Neither one of them had suffered a foreclosure at the hands of a predatory lender, but the background checks revealed that Thomas had paid his share of high interest loans on rent to own furniture and car payments. Deans had grown up in Lancaster, California, a small bedroom community north of Los Angeles, which was one of the hardest hit communities by the foreclosure crisis. She was likely to have at least one friend who had suffered a foreclosure. Satisfied with the jury, Brent announced, “The Plaintiff will accept the jury as presently constituted.”

  That left about twenty minutes to Stein before the lunch break. However, to Brent’s surprise, Stein also announced that he would accept the jury. The Clerk swore in the jury, and the judge gave them the beginning admonishments not to discuss the case outside of the jury room or with any counsel.

  “Your Honor, may counsel approach the bench?” asked Stein.

  The request was granted and, outside the presence of the jury, Stein asked, “Your Honor, may we have a small recess before lunch? I have an important matter to discuss with my client that may be dispositive of the case.”

  “Well, Mr. Stein, we have about fifteen minutes left before the lunch break, and, as you know, I have all the time for this trial carefully allotted out. There won’t be any more time in the schedule to give.”

  “I know, Your Honor, but it is critical that I contact my client immediately, before the lunch break.”

  “I’m not inclined to grant that, but if you want to break for lunch early, that fifteen minutes will count against your allotted time, and I’m sure Mr. Marks will be happy to discuss any issues you feel may be dispositive of this case.”

  “I’ll wait in the hall,” said Brent.”

  34

  One of the tenets of trial preparation was to be ready for just about anything to happen. Although the rules of discovery left no surprises in the evidence, that didn’t mean that there were no surprises at all during trial. Sometimes witnesses didn’t testify in the same way or with the same demeanor. Trial was an art, not a science, and the outcomes were less predictable than any science experiment could ever be. Brent was curious about what Stein had to say that may have the magnitude to dispose of the entire case, but not surprised. The rulings on the motion in limine had come as a great blow to him. Brent’s case was weak at best, and depended on putting on the video tape of George Marsh’s testimony, but it was still a case that could be presented to the jury, who would decide it not by logic, but with emotion. Stein and his client had obviously made an economic assessment and decided it how much it was worth to them to end it all now with a settlement offer. Stein approached Brent, who was sitting on a bench outside the courtroom. He sat next to him and offered one of his phony smiles.
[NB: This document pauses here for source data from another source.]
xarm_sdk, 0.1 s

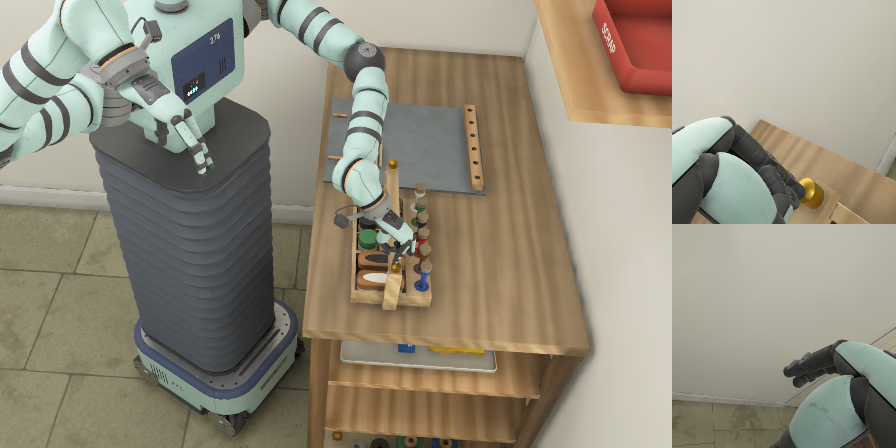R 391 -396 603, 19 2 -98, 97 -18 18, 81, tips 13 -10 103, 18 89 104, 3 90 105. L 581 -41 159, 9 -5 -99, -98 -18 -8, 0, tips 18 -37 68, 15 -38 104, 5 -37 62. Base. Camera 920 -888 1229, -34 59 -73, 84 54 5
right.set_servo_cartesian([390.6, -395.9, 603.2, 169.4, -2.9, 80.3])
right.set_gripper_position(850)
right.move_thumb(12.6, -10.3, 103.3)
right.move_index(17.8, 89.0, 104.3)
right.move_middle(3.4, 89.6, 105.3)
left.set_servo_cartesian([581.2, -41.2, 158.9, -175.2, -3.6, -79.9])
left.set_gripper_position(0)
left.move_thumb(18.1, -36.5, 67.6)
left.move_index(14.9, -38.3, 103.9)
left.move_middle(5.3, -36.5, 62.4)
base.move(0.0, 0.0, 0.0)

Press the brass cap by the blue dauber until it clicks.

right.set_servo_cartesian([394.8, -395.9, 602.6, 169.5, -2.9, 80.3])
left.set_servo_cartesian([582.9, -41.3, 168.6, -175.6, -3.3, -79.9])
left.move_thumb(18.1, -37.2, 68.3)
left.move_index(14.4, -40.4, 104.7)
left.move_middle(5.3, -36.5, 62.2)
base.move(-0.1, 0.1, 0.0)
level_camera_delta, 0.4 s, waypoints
  “Brent, I have an offer from my client, but it’s the only one we’re prepared to make, so I suggest you discuss it with your client thoroughly.”

  “What’s the offer?”

  “Any settlement would have to be confidential.”

  This meant that neither April nor Brent could ever discuss the settlement, or the case. It could also not be a “calling card” for Brent’s specializing in predatory lending cases.

  “I’m listening,” said Brent.

  “We will stipulate to quiet title to the house and discharge the loan. Your client walks away with her parents’ house and we eat the mortgage. Both sides to pay their own fees and costs.”

  “Not sure if that will fly, but I’ll communicate it to my client.”

  “Let me know before she takes the bench and we’ll put it on the record.”

  ***

  Brent called April and told her to meet him at the Carl’s Junior in the Los Angeles Mall, and made his way across the street, taking the first available orange plastic booth, which was covered with a layer of wiped-over grease. A few seconds later, a man sat down at his table. He was about 50, with short, greying hair, slate grey eyes and an ample nose. He was dressed about the same as the other patrons; like a government worker who was taking a lunch break from work.

  “I’m afraid this seat is taken,” said Brent.

  “Don’t worry, Mr. Marks, I won’t be long,” said the stranger, in a scratchy, but distinguished voice that bore an East Coast accent.

  “I’m sorry, but I don’t know you. Who are you?”

  “I represent an interested party in the Marsh case.”

  “And that party would be?”

  “That’s confidential.”

  “And your name?”

  “You can call me Mike.”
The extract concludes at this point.